Telluride Science Town Talks: “Plastic: Changing Narrative from Waste to Resource,” 6/3!

Telluride Science Town Talks: “Plastic: Changing Narrative from Waste to Resource,” 6/3!

This coming week the 2025 Telluride Science Town Talks series begins with “Mining Plastic: Changing the Narrative from Waste to Resource.” The event takes place Tuesday, June 3, 6:30 pm, doors, 6 p.m., at the Telluride Conference Center in Mountain Village. Town Talks are FREE and open to the public.

Visit telluridescience.org to learn more about Telluride Science and the capital campaign to transform the historic Telluride Depot into the Telluride Science & Innovation Center. The venue is the permanent home for Telluride Science and a global hub of inspired knowledge exchange and development where great minds get to solve great challenges.

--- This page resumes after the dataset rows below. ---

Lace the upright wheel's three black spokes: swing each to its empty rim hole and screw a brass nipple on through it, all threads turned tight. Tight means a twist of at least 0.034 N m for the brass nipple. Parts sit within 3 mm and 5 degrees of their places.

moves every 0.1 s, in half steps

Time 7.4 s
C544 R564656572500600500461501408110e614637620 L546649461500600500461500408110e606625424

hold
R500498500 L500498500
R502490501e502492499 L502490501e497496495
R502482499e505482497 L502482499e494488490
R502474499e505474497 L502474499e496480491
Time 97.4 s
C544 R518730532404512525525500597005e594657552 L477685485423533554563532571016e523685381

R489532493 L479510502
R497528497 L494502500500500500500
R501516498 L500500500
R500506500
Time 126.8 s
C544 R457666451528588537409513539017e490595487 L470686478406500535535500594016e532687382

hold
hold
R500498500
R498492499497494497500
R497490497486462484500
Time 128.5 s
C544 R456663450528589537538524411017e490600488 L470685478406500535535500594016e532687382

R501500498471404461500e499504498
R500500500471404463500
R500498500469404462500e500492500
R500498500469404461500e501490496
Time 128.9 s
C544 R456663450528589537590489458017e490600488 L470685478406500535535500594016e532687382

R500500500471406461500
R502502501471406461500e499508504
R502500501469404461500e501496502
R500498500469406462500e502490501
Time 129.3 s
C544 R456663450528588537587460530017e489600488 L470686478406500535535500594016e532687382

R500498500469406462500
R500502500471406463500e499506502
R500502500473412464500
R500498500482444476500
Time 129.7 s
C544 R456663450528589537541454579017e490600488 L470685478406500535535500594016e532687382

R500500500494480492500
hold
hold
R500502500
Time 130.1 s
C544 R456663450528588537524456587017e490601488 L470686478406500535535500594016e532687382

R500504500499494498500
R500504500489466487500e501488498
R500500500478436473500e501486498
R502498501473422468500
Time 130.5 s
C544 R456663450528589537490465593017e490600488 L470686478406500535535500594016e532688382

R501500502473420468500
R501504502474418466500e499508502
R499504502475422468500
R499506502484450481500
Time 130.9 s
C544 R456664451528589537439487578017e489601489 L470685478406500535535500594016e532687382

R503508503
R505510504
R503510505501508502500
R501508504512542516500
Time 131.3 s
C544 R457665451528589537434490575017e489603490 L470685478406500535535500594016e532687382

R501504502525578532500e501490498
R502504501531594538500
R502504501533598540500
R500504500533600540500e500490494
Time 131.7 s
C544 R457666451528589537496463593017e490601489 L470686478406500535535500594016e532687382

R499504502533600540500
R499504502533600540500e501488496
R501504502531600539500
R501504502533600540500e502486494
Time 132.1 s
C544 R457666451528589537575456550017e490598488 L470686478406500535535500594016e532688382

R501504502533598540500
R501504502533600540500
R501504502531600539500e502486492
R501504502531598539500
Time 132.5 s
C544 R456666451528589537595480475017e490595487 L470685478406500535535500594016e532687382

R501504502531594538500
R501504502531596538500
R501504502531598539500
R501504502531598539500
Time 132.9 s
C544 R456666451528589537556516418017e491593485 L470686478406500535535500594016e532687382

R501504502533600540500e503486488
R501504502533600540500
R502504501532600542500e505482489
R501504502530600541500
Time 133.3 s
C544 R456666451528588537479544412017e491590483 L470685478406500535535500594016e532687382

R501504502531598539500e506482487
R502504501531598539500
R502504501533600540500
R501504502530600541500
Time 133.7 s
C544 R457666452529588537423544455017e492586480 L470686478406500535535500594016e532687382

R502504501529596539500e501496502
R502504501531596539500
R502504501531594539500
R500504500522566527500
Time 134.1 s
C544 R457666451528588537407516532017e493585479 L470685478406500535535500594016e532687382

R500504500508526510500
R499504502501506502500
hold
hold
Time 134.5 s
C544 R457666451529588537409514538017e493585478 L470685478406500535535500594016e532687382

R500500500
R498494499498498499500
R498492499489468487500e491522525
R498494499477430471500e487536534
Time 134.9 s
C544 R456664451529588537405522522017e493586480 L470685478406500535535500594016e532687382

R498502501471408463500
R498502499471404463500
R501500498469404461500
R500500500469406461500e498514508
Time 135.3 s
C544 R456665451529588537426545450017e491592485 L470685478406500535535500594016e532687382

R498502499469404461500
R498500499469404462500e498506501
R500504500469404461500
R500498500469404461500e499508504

The 2025 Telluride Science Town Talks series is presented by Alpine Bank with additional support from the Telluride Mountain Village Owner’s Association.

Go here for more about Telluride Science.

Go here for more on Town Talks.

Remember the hit movie “The Graduate?” The narrative opens with recent college grad, Benjamin Braddock (Dustin Hoffman), trying to figure out what comes next. At a celebration around his parent’s pool, a guest sums up his career in one word: plastics.

But that was then, the 1960s.

Over the decades that followed, every year tens of thousands of tons of plastic waste was and continues to be produced in the United States alone yet, despite the mountains of recycling labels, 85 percent of those plastics end up in landfills. Fact is only about 2 percent of single-use plastics are recycled annually, and what little is recycled is only reused once before those products too wind up in landfills.

Bottom line: the U.S. is woefully unprepared for the scale of its plastic waste problem – but viable solutions are in the works.

Meet.Dr. C. Michael McGuirk.

Dr. C. Michael McGuirk, courtesy Telluride Science.

McGuirk and his team at Colorado School of Mines are hoping that chemical recycling proves to be the solution to our country’s daunting plastic challenge.

Their Big Idea is to use chemical compounds called superacids – which are less scary than they sound – to break plastics down into their base element or small building blocks called polyolefins. Recycling can then be achieved much more efficiently and on a much larger scale than is possible through existing – and relatively ineffectual – practices.

In short, with right infrastructure, chemical recycling with superacids could totally change how we look at recycling and plastic waste.

McGuirk sums up: “We literally have a free store of solid oil – the building block of plastic – sitting in our landfills and if we can figure out how to ‘mine’ that resource out of those discarded plastics, there is a lot of potential as to what we can do with it.”